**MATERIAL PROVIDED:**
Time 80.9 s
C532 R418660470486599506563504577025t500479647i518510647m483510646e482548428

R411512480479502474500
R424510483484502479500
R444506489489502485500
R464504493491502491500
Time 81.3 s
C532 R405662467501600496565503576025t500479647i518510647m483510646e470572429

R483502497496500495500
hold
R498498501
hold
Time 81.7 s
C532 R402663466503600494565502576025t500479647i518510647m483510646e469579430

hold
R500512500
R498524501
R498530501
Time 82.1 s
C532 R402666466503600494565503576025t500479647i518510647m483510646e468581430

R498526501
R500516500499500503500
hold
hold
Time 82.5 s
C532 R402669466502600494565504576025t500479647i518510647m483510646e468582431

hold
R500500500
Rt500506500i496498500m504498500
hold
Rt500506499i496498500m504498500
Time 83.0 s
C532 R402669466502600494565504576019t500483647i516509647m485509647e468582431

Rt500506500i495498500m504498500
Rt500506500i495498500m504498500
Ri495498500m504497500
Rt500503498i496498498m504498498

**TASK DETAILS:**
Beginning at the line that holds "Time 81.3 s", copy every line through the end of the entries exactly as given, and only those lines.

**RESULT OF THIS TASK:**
Time 81.3 s
C532 R405662467501600496565503576025t500479647i518510647m483510646e470572429

R483502497496500495500
hold
R498498501
hold
Time 81.7 s
C532 R402663466503600494565502576025t500479647i518510647m483510646e469579430

hold
R500512500
R498524501
R498530501
Time 82.1 s
C532 R402666466503600494565503576025t500479647i518510647m483510646e468581430

R498526501
R500516500499500503500
hold
hold
Time 82.5 s
C532 R402669466502600494565504576025t500479647i518510647m483510646e468582431

hold
R500500500
Rt500506500i496498500m504498500
hold
Rt500506499i496498500m504498500
Time 83.0 s
C532 R402669466502600494565504576019t500483647i516509647m485509647e468582431

Rt500506500i495498500m504498500
Rt500506500i495498500m504498500
Ri495498500m504497500
Rt500503498i496498498m504498498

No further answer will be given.